The importance of the title tag
Published April 1st, 2006 in SEO.Sabahan.com alerted us of an article about simple rules you can follow to ensure you take the most advantage of your <title> tag.
Most experts seem to agree that the <title> tag accounts for a fairly large part of how the relevance of a page is calculated. What the article covers is fairly logical and makes a lot of sense to me.
However, a few nuggets attracted my attention, and this is that your focus should be on the last mile before it gets to you. Once the user has entered her query, now she is faced with a plethora of choices, and that’s where the human factor kicks in. And she does not click, all your efforts are for naught.
One first interesting data point to keep in mind when crafting a title is that the result might be cut off before getting displayed to the user:
Although Yahoo will display up to 112 characters and MSN up to 70, by limiting your <title> tags to Google’s limit of 63 or less, you’re increasing your chances you’ll get your entire <title> tag displayed on all three major engines.
And I can not stress enough that your title needs to be readable by a human!

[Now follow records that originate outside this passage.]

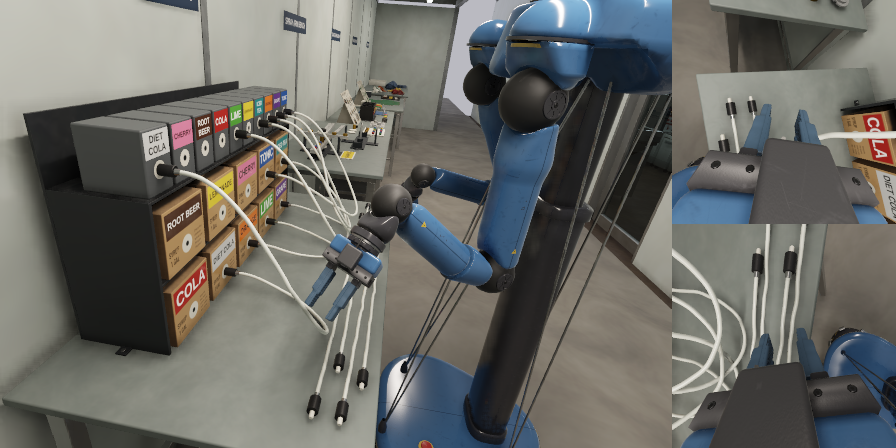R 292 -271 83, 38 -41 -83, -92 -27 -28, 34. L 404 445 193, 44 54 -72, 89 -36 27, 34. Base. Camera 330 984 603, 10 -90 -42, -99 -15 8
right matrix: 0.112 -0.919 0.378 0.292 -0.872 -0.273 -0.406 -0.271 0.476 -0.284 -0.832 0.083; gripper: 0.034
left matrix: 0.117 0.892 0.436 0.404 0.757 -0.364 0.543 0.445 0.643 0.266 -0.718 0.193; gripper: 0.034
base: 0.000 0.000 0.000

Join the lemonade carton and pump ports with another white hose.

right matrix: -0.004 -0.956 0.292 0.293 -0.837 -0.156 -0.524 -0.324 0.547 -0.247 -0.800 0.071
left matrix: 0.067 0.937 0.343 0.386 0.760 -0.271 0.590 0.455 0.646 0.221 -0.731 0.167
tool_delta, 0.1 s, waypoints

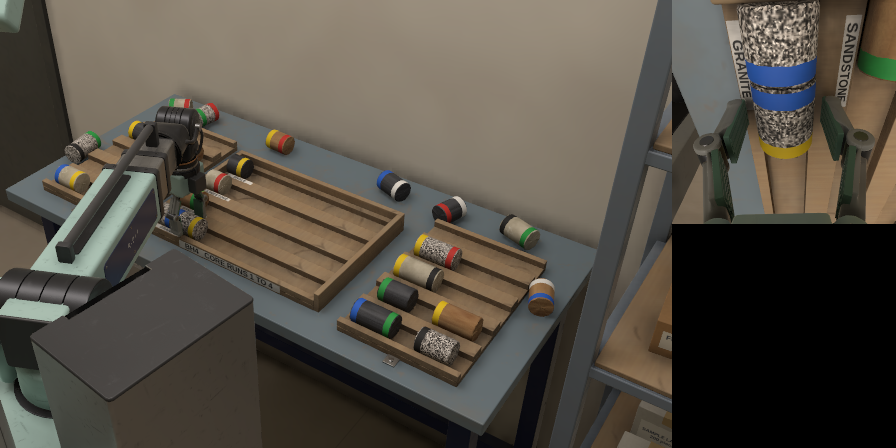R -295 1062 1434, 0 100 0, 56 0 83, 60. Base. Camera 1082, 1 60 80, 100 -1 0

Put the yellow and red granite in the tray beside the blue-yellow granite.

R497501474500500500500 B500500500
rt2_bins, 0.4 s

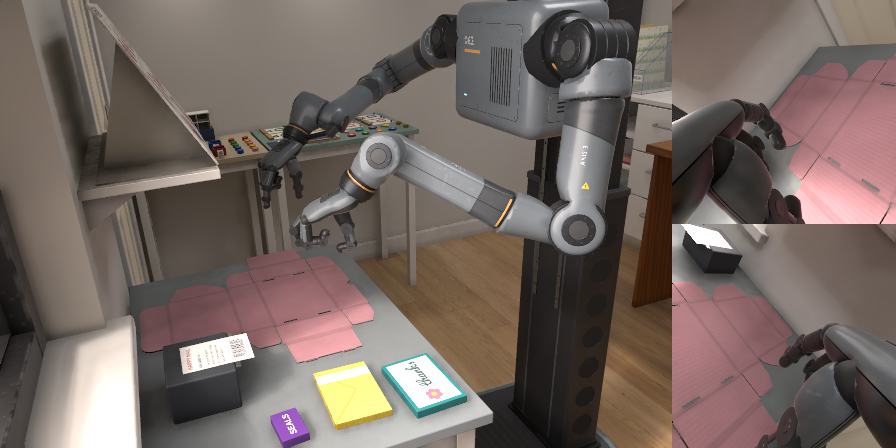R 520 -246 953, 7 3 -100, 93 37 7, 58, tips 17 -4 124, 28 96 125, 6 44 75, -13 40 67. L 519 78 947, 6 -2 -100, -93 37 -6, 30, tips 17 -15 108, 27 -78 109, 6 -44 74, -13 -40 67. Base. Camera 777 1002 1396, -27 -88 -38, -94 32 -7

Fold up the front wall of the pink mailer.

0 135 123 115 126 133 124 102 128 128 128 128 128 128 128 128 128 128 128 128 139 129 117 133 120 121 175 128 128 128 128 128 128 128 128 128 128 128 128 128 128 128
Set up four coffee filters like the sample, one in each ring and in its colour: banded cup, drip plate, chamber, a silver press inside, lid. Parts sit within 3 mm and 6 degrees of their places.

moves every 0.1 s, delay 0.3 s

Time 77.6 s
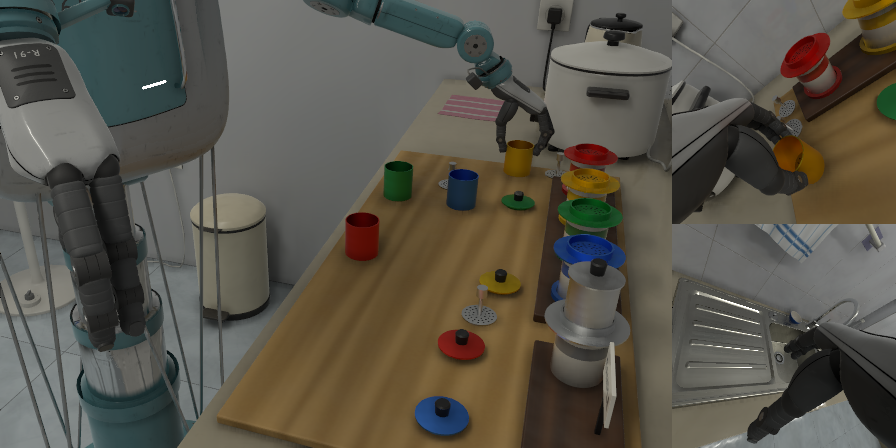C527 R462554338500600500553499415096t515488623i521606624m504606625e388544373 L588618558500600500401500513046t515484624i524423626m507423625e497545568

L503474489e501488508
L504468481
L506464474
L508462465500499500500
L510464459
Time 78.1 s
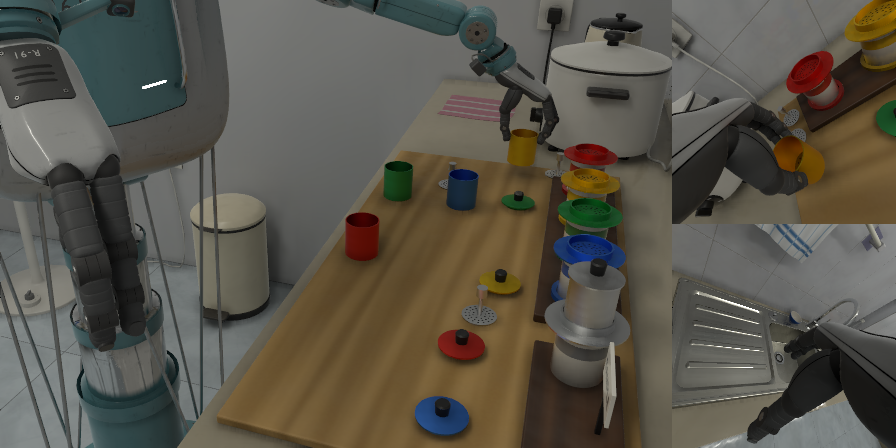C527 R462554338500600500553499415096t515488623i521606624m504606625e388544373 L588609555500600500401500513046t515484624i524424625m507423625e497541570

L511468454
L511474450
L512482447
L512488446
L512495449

To me, this should be rule #1. Sure, you’ve got to get that page near the top of the search results, but if in doing that, you make it so unappealing that nobody will click on it, what have you gained?
Because the <title> tag is displayed as the headline for your page in the search results, its role is to motivate people to click your link. Therefore, the <title> tag becomes the headline for your page. Its job is to reassure the searcher that, indeed, your page’s content is all about exactly what they are looking for. Otherwise, why would anyone bother to click your link?
So next time you sit down to write your next page or article or post, keep your reader in mind.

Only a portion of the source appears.